The two specific cases we’ve seen are:
- Extension modules that themselves declare a dependency on
libpython3.x.so.1, because they were (incorrectly) built with-lpython3. The upstreampython3-configcommand and pkg-config files properly distinguish two cases, the (default) extension module use case, where you shouldn’t use-lpython3because you’re expecting to be loaded into an existing Python, and the embedding use case (a non-Python application or library that is pulling in Python), where you should. But there are various third-party build systems that don’t get this quite right. - Pure-Python code that is accessing the CPython API via something like
ctypes.PyDLL(f"libpython3.{sys.version_info[1]}.so.1").
On distributions like Fedora that have bin/python dynamically link libpython, such code works properly. On distributions like Debian that have bin/python statically link libpython but also ship a libpython.3.x.so.1 on the default library search path, such code mostly works properly. Specifically, in case 1, the Linux/ELF ecosystem does not actually associate symbols to the libraries they came from, so the extension module has a request to load libpython3.x.so.1 and a totally unrelated request to find e.g. PyArg_ParseTuple from wherever it can be found, which hapens to be found first in the main executable. Even in case 2, as long as you’re calling functions that do not operate on global data and have found the right libpython, you’re executing the same code and things mostly work. But “mostly” is of course pretty dangerous.
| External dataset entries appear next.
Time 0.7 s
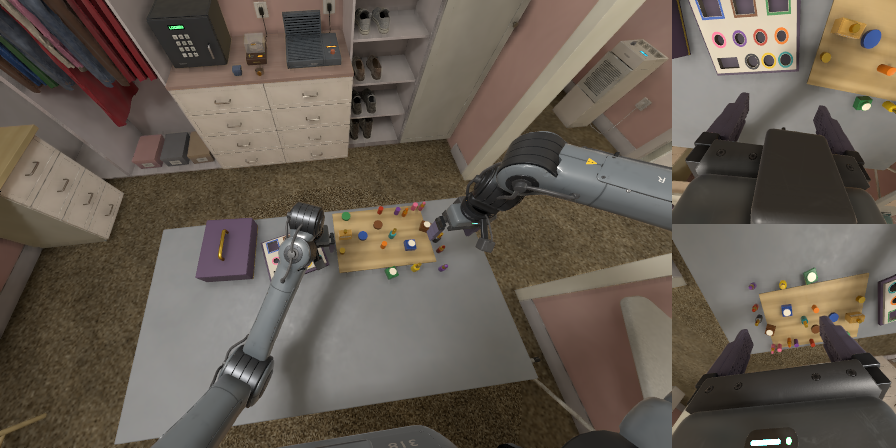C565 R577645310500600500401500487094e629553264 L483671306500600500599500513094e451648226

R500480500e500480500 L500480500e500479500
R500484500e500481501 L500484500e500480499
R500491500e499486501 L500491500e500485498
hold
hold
On distributions that do not ship a libpython3.x.so.1, this code will all fail to work—if you’re lucky. If you’re unlucky, you have a libpython3.x.so.1 on the search path from some other installation of Python, and things can get quite weird. We ran into this problem almost immediately where extension modules in case 1 worked in python-build-standalone provided that you happened to have that same version of Python installed systemwide, which was quite difficult to debug. Even though we did still ship a libpython3.x.so.1 for embedders to use, it was no longer loaded in by bin/python and the binary didn’t declare an rpath that listed its directory (because it didn’t need to), so the linker would find and load /usr/lib/libpython3.x.so.1 if it existed.
We’re currently working around this by setting an rpath on our bin/python to point at the directory containing our libpython, simply to make this class of code “work”—we don’t actually need that rpath ourselves in normal operation. But this only gets us to the status quo of builds like Debian, where such code is still loading a second copy of libpython and hoping for the best. There are other possible hacks, e.g., placing a fake libpython.so with no actual code on the search path, so that one is found but symbols must be resolved from the main executable. The upstream effort for prebuilt-cpython will need to figure out whether to adopt one of these hacks, risk breaking this type of code, or dynamically link libpython (and take the performance hit).
It seems to me that the best option is to try to get maintainers of such code to fix it, so I propose the following deprecations:
- When loading an extension module, we can parse the shared-object headers ourselves to see if the module declares a dependency on
libpython3.*.so*. If it does, we can raise a warning that the module was compiled incorrectly, perhaps with a link to some docs explaining the problem, and then continue to attempt to import it and hope for the best. ctypes.pythonapialready exists, and is set (on non-Android UNIX) toctypes.PyDLL(None), which means “resolve symbols from what’s already loaded into the process”. There is basically no valid correct use ofctypes.PyDLL("libpython3.x.so.1"). Either you’re loading the current Python interpreter, in which case your code should useNonefor the reasons described above, or you’re loading a different Python interpreter (another build, another version, etc.), which has no guarantee of working well because of symbol collisions. Doingctypes.CDLL("libpython3.x.so.1")is also certainly wrong for GIL reasons. So I think we should have theCDLLconstructor check if the basename of the argument is of the form/libpython3.[0-9]*.so(.[0-9*])?)/(or something like that) and raise a warning telling you to usectypes.pythonapiinstead.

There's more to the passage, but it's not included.